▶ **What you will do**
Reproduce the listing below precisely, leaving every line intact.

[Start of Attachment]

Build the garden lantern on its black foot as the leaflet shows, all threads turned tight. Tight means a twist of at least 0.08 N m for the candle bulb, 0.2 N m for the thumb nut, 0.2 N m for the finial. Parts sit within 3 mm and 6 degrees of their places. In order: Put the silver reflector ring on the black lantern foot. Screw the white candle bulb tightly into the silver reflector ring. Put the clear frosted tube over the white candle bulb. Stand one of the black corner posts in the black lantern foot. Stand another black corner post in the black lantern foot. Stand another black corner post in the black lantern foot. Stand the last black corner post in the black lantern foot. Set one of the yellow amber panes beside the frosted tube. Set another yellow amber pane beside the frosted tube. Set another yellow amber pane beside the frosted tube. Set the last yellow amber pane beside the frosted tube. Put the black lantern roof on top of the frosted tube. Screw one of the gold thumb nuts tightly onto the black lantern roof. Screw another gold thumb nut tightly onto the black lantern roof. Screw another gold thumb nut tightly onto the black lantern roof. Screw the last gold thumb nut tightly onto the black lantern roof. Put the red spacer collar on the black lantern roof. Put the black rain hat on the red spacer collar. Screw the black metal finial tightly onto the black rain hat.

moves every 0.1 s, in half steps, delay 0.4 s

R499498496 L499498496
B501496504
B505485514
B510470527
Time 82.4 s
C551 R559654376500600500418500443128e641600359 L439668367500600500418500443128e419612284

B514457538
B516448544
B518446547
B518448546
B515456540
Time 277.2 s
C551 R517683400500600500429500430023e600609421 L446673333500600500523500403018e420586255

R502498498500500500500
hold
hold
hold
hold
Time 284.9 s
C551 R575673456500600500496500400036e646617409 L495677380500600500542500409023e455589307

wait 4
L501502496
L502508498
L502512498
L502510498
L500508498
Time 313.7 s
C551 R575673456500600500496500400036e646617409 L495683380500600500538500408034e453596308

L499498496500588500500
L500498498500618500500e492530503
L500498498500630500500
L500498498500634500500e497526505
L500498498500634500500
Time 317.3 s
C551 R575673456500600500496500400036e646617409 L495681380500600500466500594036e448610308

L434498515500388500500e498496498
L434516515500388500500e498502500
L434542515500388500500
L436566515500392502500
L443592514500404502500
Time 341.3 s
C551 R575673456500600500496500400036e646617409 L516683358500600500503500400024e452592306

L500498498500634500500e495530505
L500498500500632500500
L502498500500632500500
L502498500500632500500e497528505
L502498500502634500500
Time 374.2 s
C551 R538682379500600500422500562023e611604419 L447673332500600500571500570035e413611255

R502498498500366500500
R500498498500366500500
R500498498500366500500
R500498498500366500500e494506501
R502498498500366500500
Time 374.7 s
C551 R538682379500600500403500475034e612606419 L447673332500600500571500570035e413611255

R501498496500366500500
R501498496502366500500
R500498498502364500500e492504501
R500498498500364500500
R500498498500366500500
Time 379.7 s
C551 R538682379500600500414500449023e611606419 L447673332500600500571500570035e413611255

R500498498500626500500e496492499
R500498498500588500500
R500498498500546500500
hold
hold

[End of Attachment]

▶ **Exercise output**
Build the garden lantern on its black foot as the leaflet shows, all threads turned tight. Tight means a twist of at least 0.08 N m for the candle bulb, 0.2 N m for the thumb nut, 0.2 N m for the finial. Parts sit within 3 mm and 6 degrees of their places. In order: Put the silver reflector ring on the black lantern foot. Screw the white candle bulb tightly into the silver reflector ring. Put the clear frosted tube over the white candle bulb. Stand one of the black corner posts in the black lantern foot. Stand another black corner post in the black lantern foot. Stand another black corner post in the black lantern foot. Stand the last black corner post in the black lantern foot. Set one of the yellow amber panes beside the frosted tube. Set another yellow amber pane beside the frosted tube. Set another yellow amber pane beside the frosted tube. Set the last yellow amber pane beside the frosted tube. Put the black lantern roof on top of the frosted tube. Screw one of the gold thumb nuts tightly onto the black lantern roof. Screw another gold thumb nut tightly onto the black lantern roof. Screw another gold thumb nut tightly onto the black lantern roof. Screw the last gold thumb nut tightly onto the black lantern roof. Put the red spacer collar on the black lantern roof. Put the black rain hat on the red spacer collar. Screw the black metal finial tightly onto the black rain hat.

moves every 0.1 s, in half steps, delay 0.4 s

R499498496 L499498496
B501496504
B505485514
B510470527
Time 82.4 s
C551 R559654376500600500418500443128e641600359 L439668367500600500418500443128e419612284

B514457538
B516448544
B518446547
B518448546
B515456540
Time 277.2 s
C551 R517683400500600500429500430023e600609421 L446673333500600500523500403018e420586255

R502498498500500500500
hold
hold
hold
hold
Time 284.9 s
C551 R575673456500600500496500400036e646617409 L495677380500600500542500409023e455589307

wait 4
L501502496
L502508498
L502512498
L502510498
L500508498
Time 313.7 s
C551 R575673456500600500496500400036e646617409 L495683380500600500538500408034e453596308

L499498496500588500500
L500498498500618500500e492530503
L500498498500630500500
L500498498500634500500e497526505
L500498498500634500500
Time 317.3 s
C551 R575673456500600500496500400036e646617409 L495681380500600500466500594036e448610308

L434498515500388500500e498496498
L434516515500388500500e498502500
L434542515500388500500
L436566515500392502500
L443592514500404502500
Time 341.3 s
C551 R575673456500600500496500400036e646617409 L516683358500600500503500400024e452592306

L500498498500634500500e495530505
L500498500500632500500
L502498500500632500500
L502498500500632500500e497528505
L502498500502634500500
Time 374.2 s
C551 R538682379500600500422500562023e611604419 L447673332500600500571500570035e413611255

R502498498500366500500
R500498498500366500500
R500498498500366500500
R500498498500366500500e494506501
R502498498500366500500
Time 374.7 s
C551 R538682379500600500403500475034e612606419 L447673332500600500571500570035e413611255

R501498496500366500500
R501498496502366500500
R500498498502364500500e492504501
R500498498500364500500
R500498498500366500500
Time 379.7 s
C551 R538682379500600500414500449023e611606419 L447673332500600500571500570035e413611255

R500498498500626500500e496492499
R500498498500588500500
R500498498500546500500
hold
hold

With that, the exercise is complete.